Technical debt is not a mere topic for the CIO or head of IT. Its business impact makes it a broader strategic issue and as such a topic for the board.
It Is Not Just About Coding
Legacy and New Software: A Technical Debt Recipe
Many organizations intend to increase their competitiveness by continuously adding new products or increasing their service offerings. However, adding and/or expanding features may not be supported by the existing IT architecture and might require integrating new code with existing software. This touchpoint between old and new carries the risk of creating and accumulating technical debt.
Technical debt (TD) is a metaphor coined by Ward Cunningham, one of the authors of the Agile Manifesto. Using the financial terms principal and interest TD explains the impact using non-optimal code has in the long-run. It refers to intentionally or unintentionally prioritizing features or project constraints like deadlines over design of code or system architecture. For example, combining existing or legacy solutions with new applications, or customizing off-the-shelf-software with bespoke adjustments. This may postpone replacing existing code or switching to a whole new code base (i.e., paying the principal) while still enabling the new features. However, such add-ons or combinations of systems make future maintenance more costly (i.e., interest accumulates). It may further make the evolution of the system – to address any future requirements – cumbersome or even impossible without a full rewrite or replacement.
The increased maintenance costs associated with patchwork code may use up most of an IT budget, limiting the ability of an organization to react to market opportunities, implement new features or innovate in general. These cost increases (i.e., interest payable on TD) are often neglected when a company decides between a fast rollout or additional features and a more future-proof solution that will require higher upfront investment and longer lead-times. While cash-strapped start-ups or other companies working towards a minimum viable product (MVP) in general may want to ignore TD and bring a product in front of their target customers early, the same may not be advisable for established companies with proven offerings in the market.
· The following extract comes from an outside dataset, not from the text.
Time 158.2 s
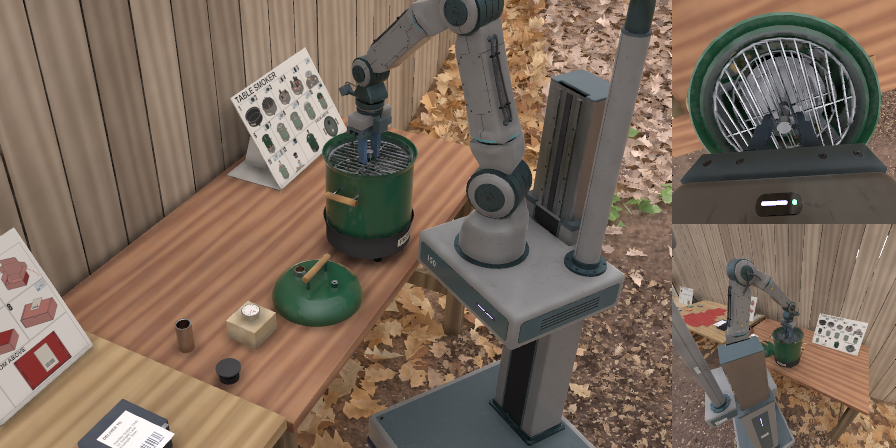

Sub-optimal technical decisions like non-optimal code allow for a quicker go-to-market. However, the downstream costs incurred by taking this short-cut will need to be repaid, unless the whole product/service will either be retired, abandoned or never upgraded. At some point patching up or upgrading the different layers of legacy-systems will no longer be possible and a full replacement or rewrite is required. In other words, the repayment of the principal is due. Until this time, the non-optimal code makes maintenance more costly, leading to the accumulation of further interest.
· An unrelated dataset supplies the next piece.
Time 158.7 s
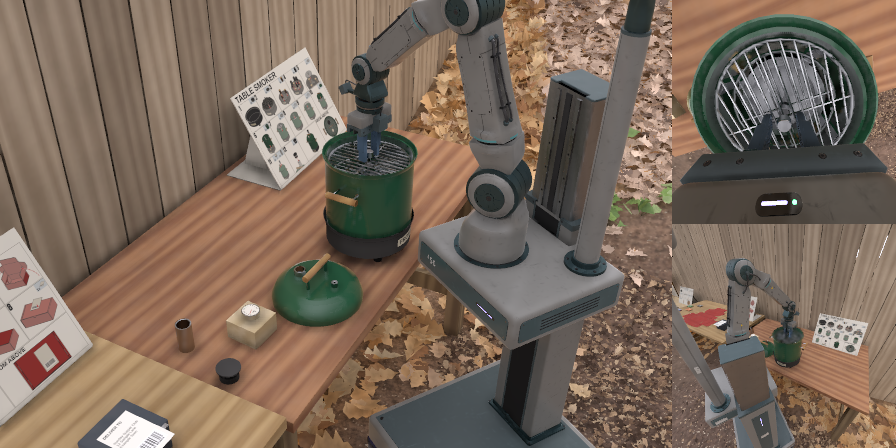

The concept of TD and its negative impact on the evolution of software solutions provides ample reason to move away from monolithic software architecture to more modular approaches and data lakes. These allow for easier refactoring and future development without putting the whole system at risk when removing bugs or adding new features.
Does this imply that TD should be avoided at all costs? No, but it needs to be identified and managed carefully. The total costs of TD, i.e., principal repayment plus accumulated interest, have to be considered right from the start to better estimate the return on investment.
There is No Magic Potion to Measure and Manage Technical Debt
Identify – Quantify – Repay
Making informed decisions on TD, whether to incur it, if and when to reduce it or to fully ignore it, depends on a three-step process:
Whether TD should be repaid or not depends mostly on the expectations of the business, whether the debt-laden IT-systems are expected to be changed or upgraded, whether they are stable or even planned to be retired in the near future.
Identifying TD was not long ago a predominantly manual process, unless it has been properly labeled as such, e.g., in a ticketing system or an issue tracker. However, the first couple of studies have commenced using machine learning to identify TD in tickets that do not directly refer to it. For software applications code auditing tools like Sonar or Cast can be used to crawl the code and rate it.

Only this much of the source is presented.